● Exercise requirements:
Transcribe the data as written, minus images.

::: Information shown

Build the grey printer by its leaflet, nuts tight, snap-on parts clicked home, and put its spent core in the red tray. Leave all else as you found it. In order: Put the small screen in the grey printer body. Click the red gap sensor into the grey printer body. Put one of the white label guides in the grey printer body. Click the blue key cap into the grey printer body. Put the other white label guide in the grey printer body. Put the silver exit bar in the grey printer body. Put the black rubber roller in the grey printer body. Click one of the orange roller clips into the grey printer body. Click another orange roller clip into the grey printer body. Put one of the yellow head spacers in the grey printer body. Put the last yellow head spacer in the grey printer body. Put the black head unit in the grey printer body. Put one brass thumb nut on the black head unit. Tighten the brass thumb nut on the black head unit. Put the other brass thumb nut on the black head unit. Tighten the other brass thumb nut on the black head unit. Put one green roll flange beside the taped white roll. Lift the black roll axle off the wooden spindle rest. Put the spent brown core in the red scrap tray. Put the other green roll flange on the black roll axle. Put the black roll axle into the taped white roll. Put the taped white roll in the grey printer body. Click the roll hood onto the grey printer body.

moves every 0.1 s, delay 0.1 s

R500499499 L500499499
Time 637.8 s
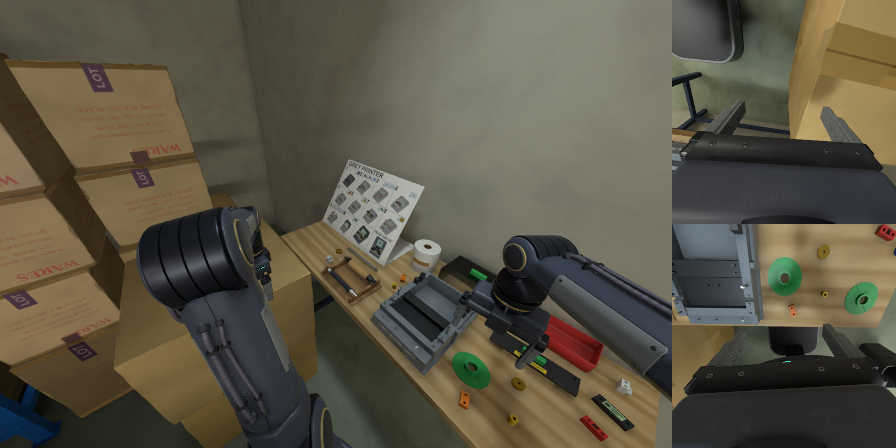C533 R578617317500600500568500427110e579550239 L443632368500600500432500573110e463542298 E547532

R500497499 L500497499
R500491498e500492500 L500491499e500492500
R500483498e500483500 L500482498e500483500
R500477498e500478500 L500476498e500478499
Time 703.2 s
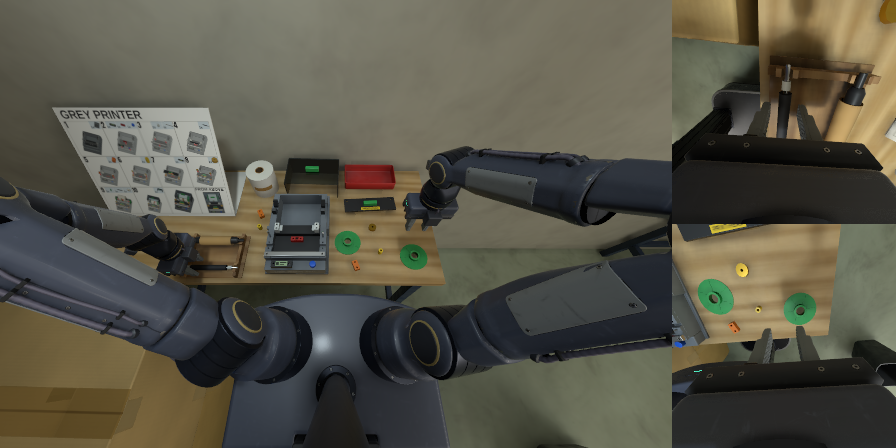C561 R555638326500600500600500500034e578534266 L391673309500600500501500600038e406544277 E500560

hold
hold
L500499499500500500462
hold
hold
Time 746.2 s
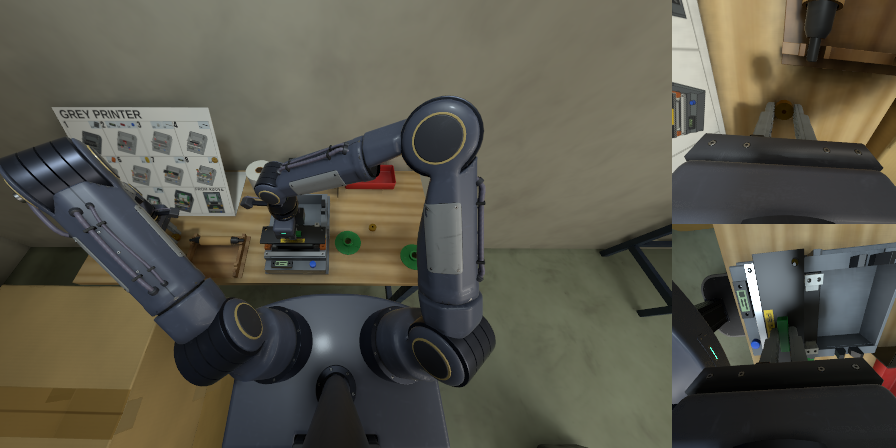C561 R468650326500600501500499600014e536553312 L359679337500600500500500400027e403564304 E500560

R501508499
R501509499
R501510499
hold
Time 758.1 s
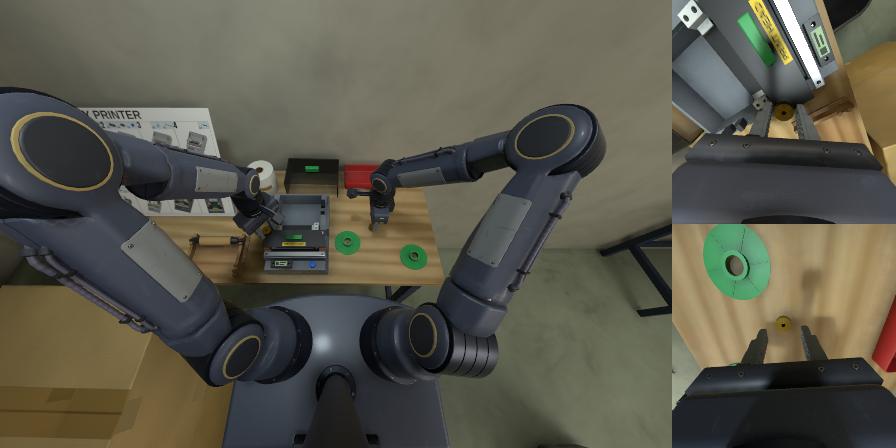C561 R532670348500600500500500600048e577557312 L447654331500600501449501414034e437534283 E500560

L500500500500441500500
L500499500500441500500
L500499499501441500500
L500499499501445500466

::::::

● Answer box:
Build the grey printer by its leaflet, nuts tight, snap-on parts clicked home, and put its spent core in the red tray. Leave all else as you found it. In order: Put the small screen in the grey printer body. Click the red gap sensor into the grey printer body. Put one of the white label guides in the grey printer body. Click the blue key cap into the grey printer body. Put the other white label guide in the grey printer body. Put the silver exit bar in the grey printer body. Put the black rubber roller in the grey printer body. Click one of the orange roller clips into the grey printer body. Click another orange roller clip into the grey printer body. Put one of the yellow head spacers in the grey printer body. Put the last yellow head spacer in the grey printer body. Put the black head unit in the grey printer body. Put one brass thumb nut on the black head unit. Tighten the brass thumb nut on the black head unit. Put the other brass thumb nut on the black head unit. Tighten the other brass thumb nut on the black head unit. Put one green roll flange beside the taped white roll. Lift the black roll axle off the wooden spindle rest. Put the spent brown core in the red scrap tray. Put the other green roll flange on the black roll axle. Put the black roll axle into the taped white roll. Put the taped white roll in the grey printer body. Click the roll hood onto the grey printer body.

moves every 0.1 s, delay 0.1 s

R500499499 L500499499
Time 637.8 s
C533 R578617317500600500568500427110e579550239 L443632368500600500432500573110e463542298 E547532

R500497499 L500497499
R500491498e500492500 L500491499e500492500
R500483498e500483500 L500482498e500483500
R500477498e500478500 L500476498e500478499
Time 703.2 s
C561 R555638326500600500600500500034e578534266 L391673309500600500501500600038e406544277 E500560

hold
hold
L500499499500500500462
hold
hold
Time 746.2 s
C561 R468650326500600501500499600014e536553312 L359679337500600500500500400027e403564304 E500560

R501508499
R501509499
R501510499
hold
Time 758.1 s
C561 R532670348500600500500500600048e577557312 L447654331500600501449501414034e437534283 E500560

L500500500500441500500
L500499500500441500500
L500499499501441500500
L500499499501445500466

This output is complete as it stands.